Discoid lupus erythematosus

Lupus erythematosus is an autoimmune-based inflammatory disease whose manifestations are characterised by different symptoms and severity.

The cutaneous form allows the disease to be further classified into three variants:

  • acute cutaneous lupus erythematosus,
  • subacute cutaneous lupus erythematosus,
  • chronic cutaneous lupus erythematosus (discoid lupus erythematosus or DLE).

Acute lupus almost always involves other organs besides the skin, while subacute lupus and discoid lupus are limited to skin manifestations in most patients.

In particular, discoid lupus erythematosus represents the most common variant and is characterised by specific lesions on the skin that occur mainly on photo-exposed areas, such as the face, scalp and sometimes the torso. 

The pathology appears in the form of ‘discoid’ lesions, i.e. round, reddish, thick and scaly; they are lesions characterised by hyperaesthesia, i.e., they are very sensitive to tactile or thermal stimuli. The evolution of the lesions typically involves extension to the periphery and resolution in the centre, where pale, depressed and atrophic areas form, which subsequently heal.
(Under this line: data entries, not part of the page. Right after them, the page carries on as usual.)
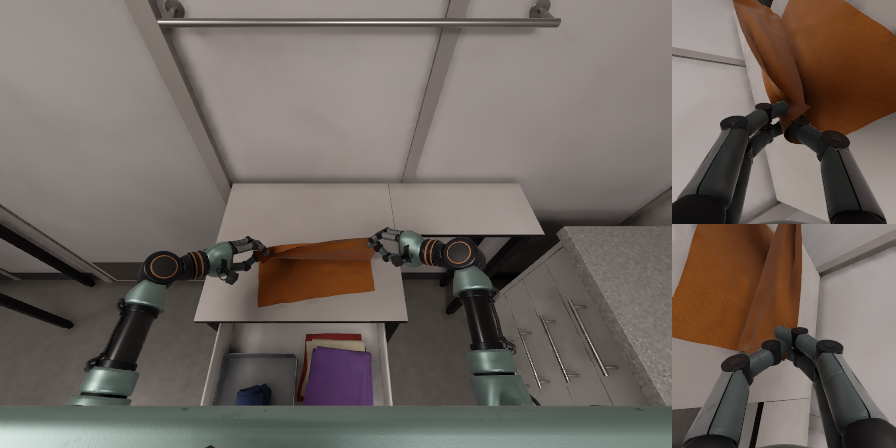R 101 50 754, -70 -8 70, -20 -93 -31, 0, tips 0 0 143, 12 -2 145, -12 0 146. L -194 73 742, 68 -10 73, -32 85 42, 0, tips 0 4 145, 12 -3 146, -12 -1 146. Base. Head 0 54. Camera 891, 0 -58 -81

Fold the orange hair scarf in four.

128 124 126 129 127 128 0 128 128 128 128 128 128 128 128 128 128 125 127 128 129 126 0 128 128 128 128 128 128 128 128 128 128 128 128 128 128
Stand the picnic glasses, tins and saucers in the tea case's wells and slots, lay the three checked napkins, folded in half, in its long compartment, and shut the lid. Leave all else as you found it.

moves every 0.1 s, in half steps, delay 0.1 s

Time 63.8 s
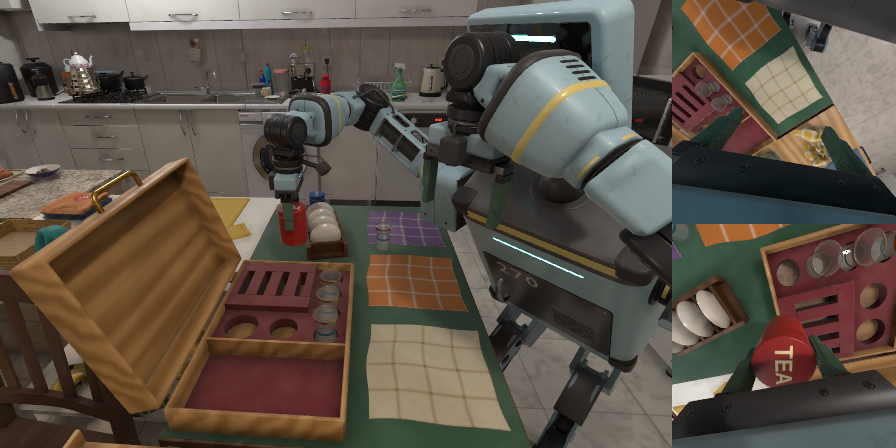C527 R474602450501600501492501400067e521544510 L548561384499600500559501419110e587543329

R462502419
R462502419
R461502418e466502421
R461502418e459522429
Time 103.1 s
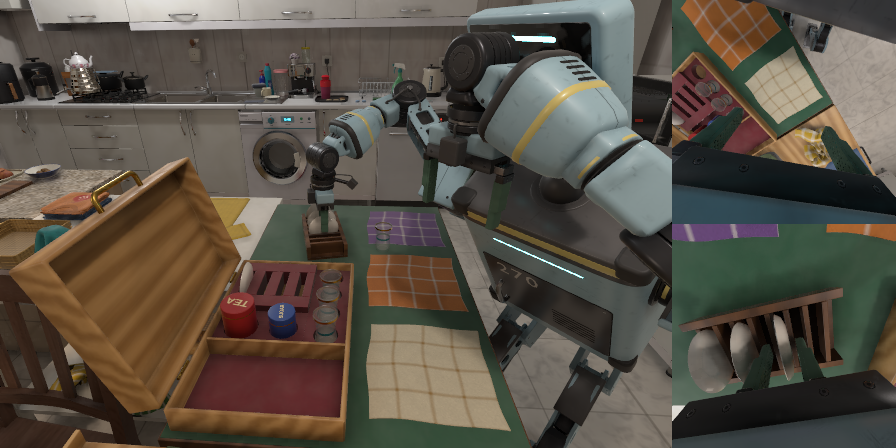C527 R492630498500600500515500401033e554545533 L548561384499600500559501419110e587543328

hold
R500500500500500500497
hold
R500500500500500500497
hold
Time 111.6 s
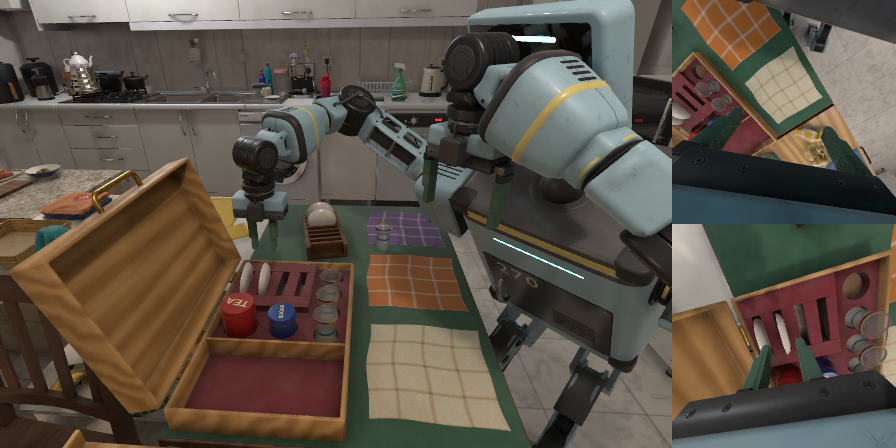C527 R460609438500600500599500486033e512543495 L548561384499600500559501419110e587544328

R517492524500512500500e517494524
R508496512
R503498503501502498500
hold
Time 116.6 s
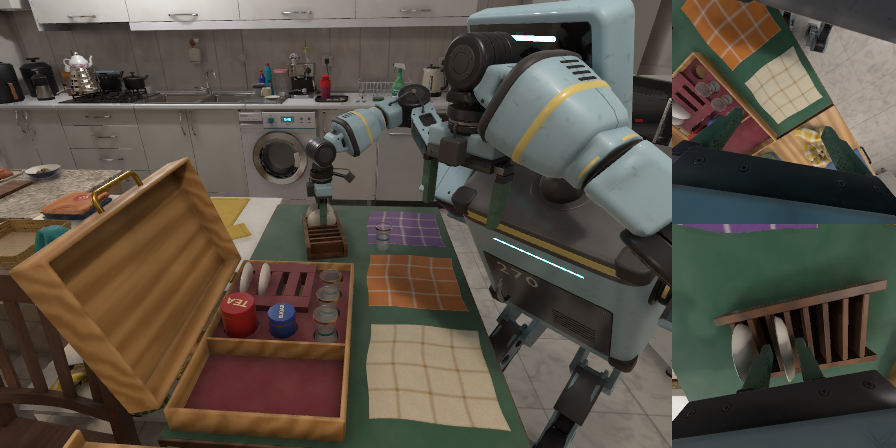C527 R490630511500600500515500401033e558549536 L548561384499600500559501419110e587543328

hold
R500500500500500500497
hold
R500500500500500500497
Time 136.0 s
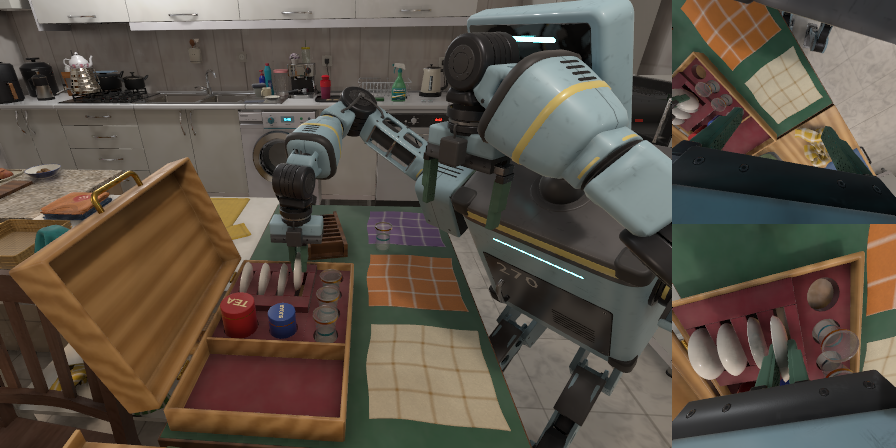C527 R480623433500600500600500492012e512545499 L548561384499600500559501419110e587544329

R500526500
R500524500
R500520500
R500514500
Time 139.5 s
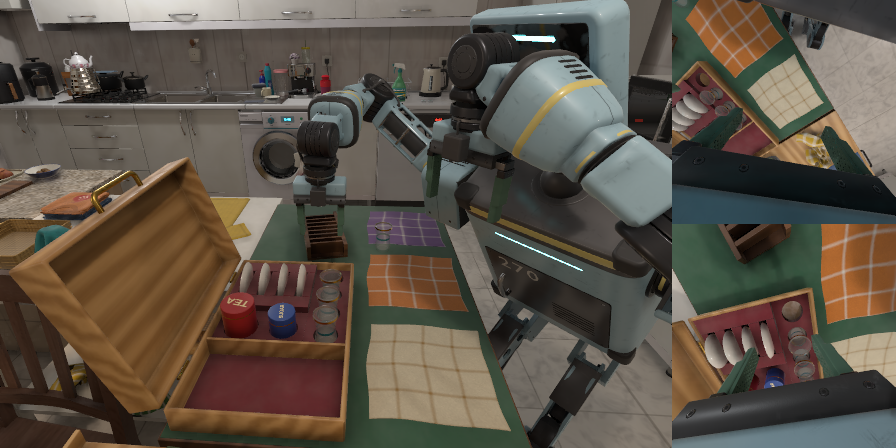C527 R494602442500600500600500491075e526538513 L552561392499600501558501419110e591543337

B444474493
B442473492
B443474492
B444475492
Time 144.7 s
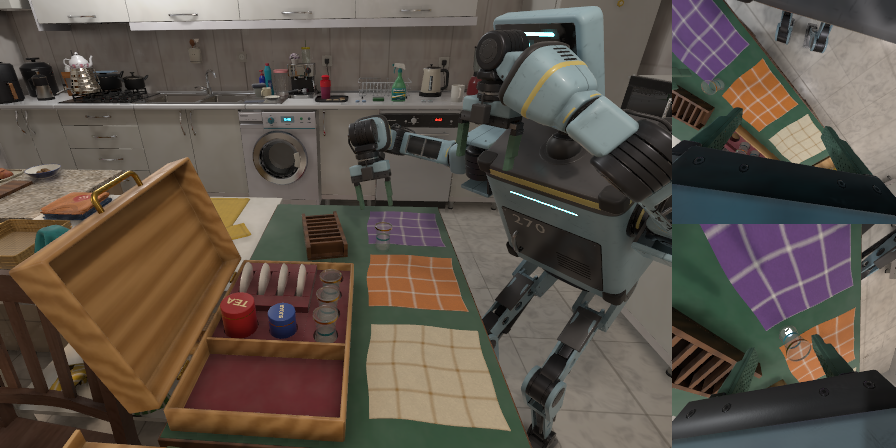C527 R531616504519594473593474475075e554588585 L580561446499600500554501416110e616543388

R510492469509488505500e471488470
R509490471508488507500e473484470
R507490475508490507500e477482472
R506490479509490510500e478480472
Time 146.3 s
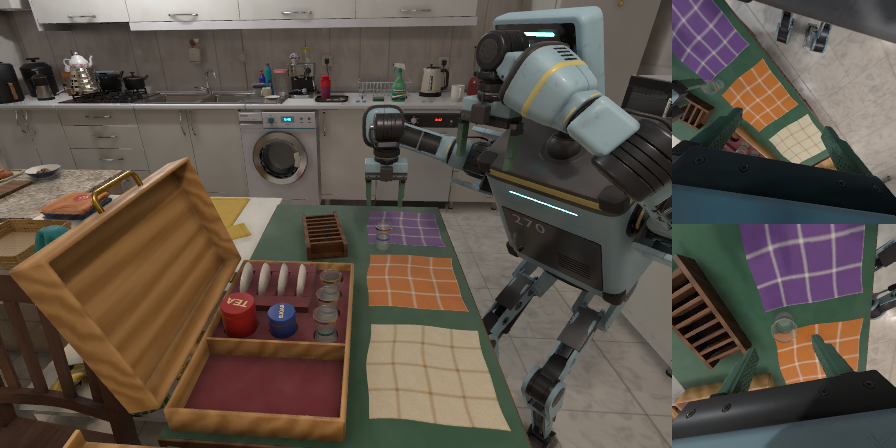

The mucous membranes (lips, oral cavity, tongue and palate) are affected in less than 5% of patients. The head may also be affected, resulting in hair loss; it is rarely present at the nail level with alteration of the normal shape (onychodystrophy).

DLE predominantly affects women (the gender ratio is 2:1) and is more common in young individuals aged between 20 and 40 years; it tends to be more prevalent in individuals with a dark complexion than in those with a light complexion.

the scientific community’s consensus is that the origin of DLE is multifactorial, with genetic, hormonal and environmental influences. 

Other factors which trigger the pathology or its course include the following: 

  • UV exposure (mainly sun exposure, but also the use of tanning lamps),
  • infections,
  • psychological and physical stress,
  • abrupt changes in ambient temperature.


The referral specialist for discoid lupus erythematosus is the dermatologist. 

There is no definitive cure for this disease, but treatments can control the symptoms and heal the lesions if treated in the early stages of appearance; in the case of advanced lesions, the damage becomes irreparable, which is why early intervention is of paramount importance.

The most appropriate drugs are corticosteroid-based ones, which are able to quickly extinguish inflammation.

Prognosis is variable, but as DLE lesions can be the onset sign of systemic lupus erythematosus (5% of cases), close monitoring of patients is always recommended.

As the disease is related to UV exposure, the main prevention measures are aimed at limiting sun exposure. It is therefore advisable to: 

  • apply sunscreen products suited to one’s complexion in adequate quantities before exposure to the sun; renew their application frequently to maintain protection, and as far as possible, limit prolonged exposure, particularly in the middle of the day
  • limit the use of vertical tanning units/tanning beds.